Madoff and His Ponzi Scheme
I guess it isn’t surprising that the greedy and gullible still fall for this scheme, but this one is rather amazing in its sheer size.
Investors around the world are counting the spiralling cost of the biggest fraud in history, a $50bn scam that has ensnared billionaire businessmen and tiny charities alike and whose tentacles have stretched further and deeper than anyone imagined.
The fallout from the arrest of the Wall Street grandee Bernard Madoff was continuing to grow last night, as institution after institution detailed the extent of their possible losses, and the victims in the UK were headlined by HSBC and the Royal Bank of Scotland, which is majority-owned by the British Government.
But the biggest confessions were coming from Wall Street, from the City of London and from the headquarters of European banks and from banks around the world. They have poured billions of dollars into Mr Madoff’s too-good-to-be-true investment fund, which appeared to post double-digit annual returns come rain or shine.
Mr Madoff confessed last week that his business was “all one great big lie”. The investment returns were fake, and he had been paying old clients with money from new ones. In its conception, the scam is a classic. In its size, it is breathtaking, eclipsing anything seen before. He personally estimated the losses at $50bn, according to the FBI, and as investors owned up to their exposure yesterday that did not seem impossible. For 48 years, until Thursday morning, Mr Madoff was one of Wall Street’s best-respected investment managers, able to harvest money from a vast network of contacts and to trade on his name as a former chairman of the Nasdaq stock exchange.
Funny how even supposedly the very rich and smart can get caught by too-good-to-be-true opportunities.
Nicola Horlick, the British fund manager known as Superwoman for juggling her high-flying City career with bringing up five children, turned her fire on US regulators. Her Bramdean Alternatives investment fund had put 9 per cent — about £10m — with Mr Madoff.
Yes it is so much more comforting to blame regulators than it is to blame oneself for one’s own stupidity.
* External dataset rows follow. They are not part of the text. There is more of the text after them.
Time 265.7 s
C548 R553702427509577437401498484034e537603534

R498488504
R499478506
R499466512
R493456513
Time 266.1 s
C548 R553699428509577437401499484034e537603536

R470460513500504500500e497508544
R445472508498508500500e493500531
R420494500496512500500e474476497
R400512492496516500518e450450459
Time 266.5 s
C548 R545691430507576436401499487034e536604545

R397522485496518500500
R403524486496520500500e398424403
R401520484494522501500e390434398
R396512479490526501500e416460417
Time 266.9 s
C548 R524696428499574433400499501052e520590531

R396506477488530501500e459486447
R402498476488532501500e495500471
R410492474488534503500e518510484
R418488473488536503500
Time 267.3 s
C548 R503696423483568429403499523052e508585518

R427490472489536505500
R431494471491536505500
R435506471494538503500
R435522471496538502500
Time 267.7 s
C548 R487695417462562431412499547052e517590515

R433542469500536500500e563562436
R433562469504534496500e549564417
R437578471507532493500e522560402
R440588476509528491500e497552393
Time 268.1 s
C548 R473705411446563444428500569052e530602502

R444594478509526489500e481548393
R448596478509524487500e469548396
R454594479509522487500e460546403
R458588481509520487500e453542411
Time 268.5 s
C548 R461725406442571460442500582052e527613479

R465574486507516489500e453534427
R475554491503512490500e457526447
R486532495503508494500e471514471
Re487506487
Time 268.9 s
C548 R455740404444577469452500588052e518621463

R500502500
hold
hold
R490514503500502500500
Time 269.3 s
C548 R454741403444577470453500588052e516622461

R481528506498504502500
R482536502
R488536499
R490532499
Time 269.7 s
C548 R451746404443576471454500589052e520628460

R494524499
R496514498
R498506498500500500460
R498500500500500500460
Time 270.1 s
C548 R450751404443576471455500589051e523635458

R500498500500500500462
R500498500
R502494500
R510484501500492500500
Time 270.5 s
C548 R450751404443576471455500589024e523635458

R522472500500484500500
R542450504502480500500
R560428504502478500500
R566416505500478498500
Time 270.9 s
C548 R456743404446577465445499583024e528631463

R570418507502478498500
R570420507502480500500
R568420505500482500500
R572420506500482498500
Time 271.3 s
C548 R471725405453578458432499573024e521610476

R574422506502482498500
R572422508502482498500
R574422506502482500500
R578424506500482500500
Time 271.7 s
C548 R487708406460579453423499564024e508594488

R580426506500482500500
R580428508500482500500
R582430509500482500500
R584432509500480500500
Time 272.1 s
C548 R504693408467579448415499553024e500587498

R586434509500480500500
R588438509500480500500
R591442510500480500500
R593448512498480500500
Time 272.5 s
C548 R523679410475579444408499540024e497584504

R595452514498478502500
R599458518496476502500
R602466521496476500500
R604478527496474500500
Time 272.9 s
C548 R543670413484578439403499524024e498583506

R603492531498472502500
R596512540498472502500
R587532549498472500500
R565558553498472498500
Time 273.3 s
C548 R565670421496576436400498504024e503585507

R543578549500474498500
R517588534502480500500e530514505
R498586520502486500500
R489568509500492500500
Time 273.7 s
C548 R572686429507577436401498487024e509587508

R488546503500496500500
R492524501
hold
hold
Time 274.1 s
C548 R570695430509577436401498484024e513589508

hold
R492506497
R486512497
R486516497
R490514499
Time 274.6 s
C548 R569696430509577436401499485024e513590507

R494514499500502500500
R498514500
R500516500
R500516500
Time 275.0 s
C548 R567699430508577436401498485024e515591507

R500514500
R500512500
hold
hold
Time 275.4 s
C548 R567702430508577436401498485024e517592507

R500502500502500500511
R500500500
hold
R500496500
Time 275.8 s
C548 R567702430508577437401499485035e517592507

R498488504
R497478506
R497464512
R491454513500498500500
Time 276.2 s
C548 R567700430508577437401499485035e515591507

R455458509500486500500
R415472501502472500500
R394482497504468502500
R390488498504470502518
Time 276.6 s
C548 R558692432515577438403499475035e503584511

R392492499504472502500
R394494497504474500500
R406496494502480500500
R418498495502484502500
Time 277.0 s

Funny how “Superwoman” now has to be told, “Remember, if it sounds too good to be true…it probably is.” Oh and can we stop calling her Superwoman now?
Update: Lovely a judge is going to partially protect investors from their own stupidity.
Meanwhile, a federal judge on Monday threw a lifesaver to investors who may have been duped, saying they need the protection of a special government reserve fund set up to help investors at failed brokerage firms.
U.S. District Judge Louis L. Stanton ordered that clients of Madoff’s private investment business seek relief under a federal statute created to rescue cheated investors. Stanton also ordered that business be liquidated under the jurisdiction of a bankruptcy court and named attorney Irvin H. Picard as trustee to oversee that process.
Stanton signed the order after the Securities Investor Protection Corporation asked that steps be taken to protect investors in the scheme, which has ensnared several major banks and prominent figures as victims and could result in as much as $50 billion in losses.
Congress created the SIPC in 1970 to protect investors when a brokerage firm fails and cash and securities are missing from accounts. Funds can be used to satisfy the remaining claims of each customer up to a maximum of $500,000. The figure includes a maximum of up to $100,000 on claims for cash.
Oh and tax payers who didn’t get to ride the gravy train will get to pay for it…even better. Keep in mind that many of these people who will get at least some restitution are extremely wealthy and they are in the position they are in now due to their own greed and foolishness. Protecting people in this case strikes me as precisely the wrong thing to do.
Update II: Commenter cfpete points out some good news, that the SIPC is funded via member brokers fees so that the tax payers will not have to take a hit. Still, I don’t think such funds should be used in cases like this as it could have the perverse effect of reducing people’s responsibility to make sure that the firms that they give their money to are reliable and not running a scam.